A laquelle l’aire culturelle de l’Islam a contribué par l’intermédiaire de deux filières, aussi décisive l’une que l’autre: l’une philosophique et l’autre scientifique, toutes deux porteuses de logiques fondamentales de rationalité. C’est bien pourquoi, aujourd’hui, rejeter purement et simplement tout apport «occidental» c’est d’abord nous amputer d’une partie de nous-mêmes.
L’analyse de l’expérience historique d’autres aires culturelles non-européennes - essentiellement asiatiques: japonaise, indienne, chinoise, coréenne - aujourd’hui à la pointe des processus mondiaux de créativité, à commencer par ceux de la science, montre bien que, partout, les voies de la Renaissance ont impliqué - grâce à une (re)lecture du patrimoine intellectuel, seule garante de l’endogénéité de la démarche menée - une profonde remise en cause de soi, nécessairement accompagnée d’une réelle ouverture sur le reste du monde.

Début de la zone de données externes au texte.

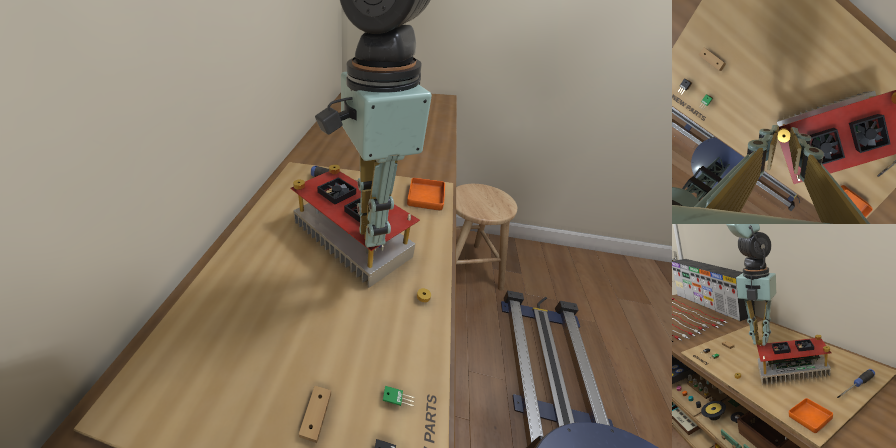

Dans cette perspective, les analyses de deux grands philosophes maghrébins - malheureusement décédés cette année - Mohamed Abed Al Jabiri et Mohammed Arkoun, sont absolument essentielles et nous fournissent un éclairage très précieux pour la compréhension des enjeux et défis qui structurent l’oeuvre de rénovation nécessaire.

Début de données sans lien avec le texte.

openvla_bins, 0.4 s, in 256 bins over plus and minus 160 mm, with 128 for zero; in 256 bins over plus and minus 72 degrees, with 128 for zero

Les sociétés musulmanes ne doivent oublier ni que le tout premier mot de la révélation coranique - «Lis» - a été une injonction claire en faveur du savoir, ni que le Prophète Mohamed, (Qsssl), dans ses «hadiths», à plusieurs reprises, a fortement encouragé la recherche de ce même savoir; «jusqu’en Chine», dans l’un des plus célèbres. Alors que demeure encore vivace dans la conscience collective - souvent sur le mode mythique d’un âge d’or à retrouver - le souvenir d’une très longue tradition d’ouverture intellectuelle et de production scientifique qui a marqué des siècles de contribution au savoir universel, il est permis d’espérer que l’aire culturelle de l’Islam - autant par l’évaluation critique de sa propre expérience que par son ouverture sur les autres cultures - saura se ressaisir afin d’emprunter l’unique voie aujourd’hui possible: apporter sa propre contribution à la créativité contemporaine. Seule en mesure de lui éviter une autre trajectoire possible, celle du déclin.